The subsequent WilmerHale independent review (commissioned by the new board) concluded that the original board had acted within its authority but did not find that Altman's conduct mandated removal. The framing matters: the case is not that the board was wrong to act, but that the structure created an inevitable mismatch between formal governance authority and practical operating authority.

How RGM thinks about governance and key-person dynamics

When clients ask about governance structures intended to preserve mission over commercial pressure, the OpenAI case is the defining recent example of the limits. Three structural lessons. First, formal authority that is not aligned with practical operating power is fragile under stress. The board legally fired Altman; the company nearly disintegrated within 48 hours. Second, employee, investor, and partner concentration creates a parallel power structure that mission-aligned boards cannot easily override. OpenAI's ~770 employees, Microsoft as a strategic partner, and the major capital providers collectively had more practical control than the board did. Third, the cost of an unsuccessful governance action is asymmetric: a board action that succeeds reinforces governance authority; a board action that fails undermines all subsequent governance authority.

The pattern is hard to copy without the specific scaffolding OpenAI had (non-profit parent over for-profit subsidiary, mission language in the structure, founder concentration). Clients trying to build mission-protected governance structures should study the failure modes of this case as carefully as the structural design. The OpenAI structure has since been substantially modified, and a broader corporate restructuring of OpenAI itself was announced in subsequent years to align the governance structure with the operating reality.
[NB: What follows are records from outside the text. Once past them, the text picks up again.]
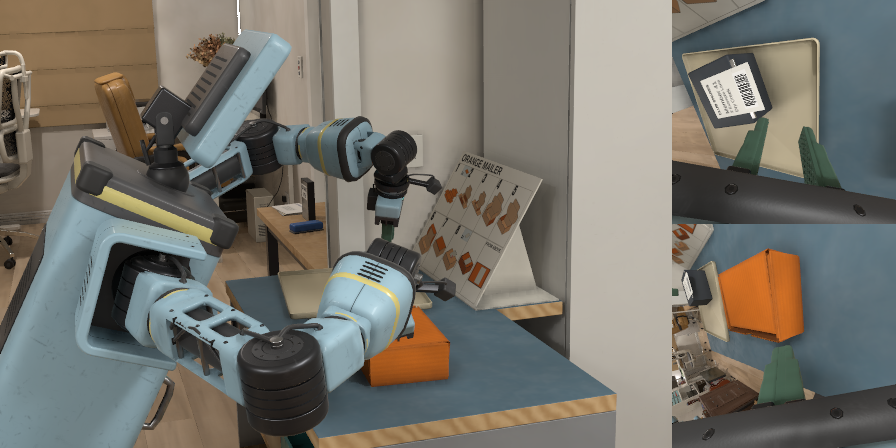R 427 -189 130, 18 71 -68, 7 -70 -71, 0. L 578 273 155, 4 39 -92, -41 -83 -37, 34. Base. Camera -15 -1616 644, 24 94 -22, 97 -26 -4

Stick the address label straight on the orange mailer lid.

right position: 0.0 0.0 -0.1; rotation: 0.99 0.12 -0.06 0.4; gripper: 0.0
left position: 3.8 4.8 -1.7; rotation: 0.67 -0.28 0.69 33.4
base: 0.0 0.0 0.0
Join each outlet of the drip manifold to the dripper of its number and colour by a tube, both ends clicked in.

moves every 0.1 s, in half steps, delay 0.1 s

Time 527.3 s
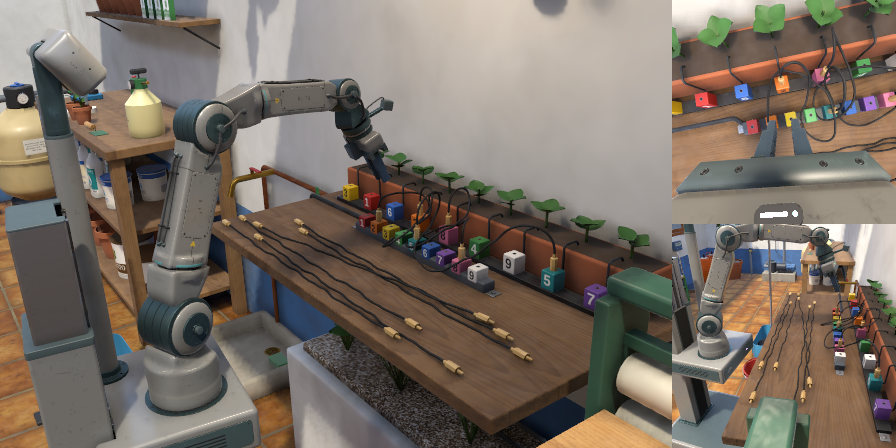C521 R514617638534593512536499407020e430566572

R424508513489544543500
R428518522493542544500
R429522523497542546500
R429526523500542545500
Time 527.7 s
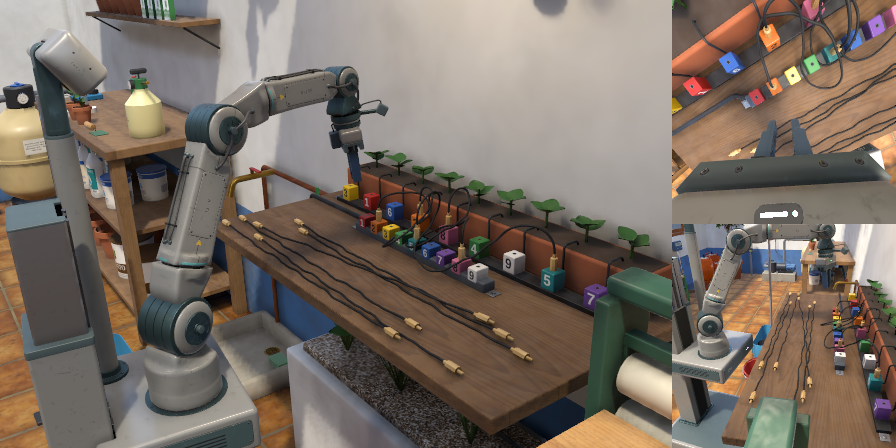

Frequently asked questions

Why did the board fire Sam Altman?

The board's public statement cited a lack of candour: Altman was “not consistently candid in his communications with the board, hindering its ability to exercise its responsibilities.” Specific underlying issues have been partially disclosed: the board reportedly learned about the November 2022 ChatGPT release from Twitter rather than from Altman, and there were concerns about Altman's undisclosed ownership of the OpenAI Startup Fund. Helen Toner has spoken publicly about additional concerns. The full board reasoning has not been comprehensively disclosed.

How long was the crisis?

Five days. Altman was fired Friday afternoon November 17, 2023 and reinstated Tuesday November 21, 2023. The intervening weekend was dominated by Microsoft, employee, and investor pressure on the board to reverse course.

Who were the interim CEOs?

Mira Murati, then OpenAI CTO, served as interim CEO from Friday to Sunday. Emmett Shear, former Twitch CEO, was named the next interim CEO Sunday evening but served only until Tuesday when Altman was reinstated. Neither held the role long enough to make material strategic decisions.

What was Microsoft's role?

Microsoft is OpenAI's largest commercial partner and had invested approximately $13 billion in OpenAI through cloud-services credits and direct capital. Satya Nadella publicly stated that Microsoft would hire Altman and Brockman to run a new AI research unit, effectively creating a parallel landing pad for OpenAI's employees if Altman were not reinstated. The threat was credible and accelerated the board's reversal.

How did the board change afterward?

Helen Toner and Tasha McCauley (who had voted to fire Altman) left the board. Adam D'Angelo remained as the only continuing director from the firing vote. New initial board members included Bret Taylor (chair) and Larry Summers. The board was subsequently expanded further to include additional independent directors and to broaden technical and policy expertise.

Has anything structural changed since?

Yes. OpenAI's corporate structure has been the subject of subsequent restructuring discussions and announcements, including proposed shifts toward a more conventional for-profit operating structure that aligns governance authority with operating reality. The independent WilmerHale review concluded the original board had acted within its authority but did not find Altman's conduct mandated removal.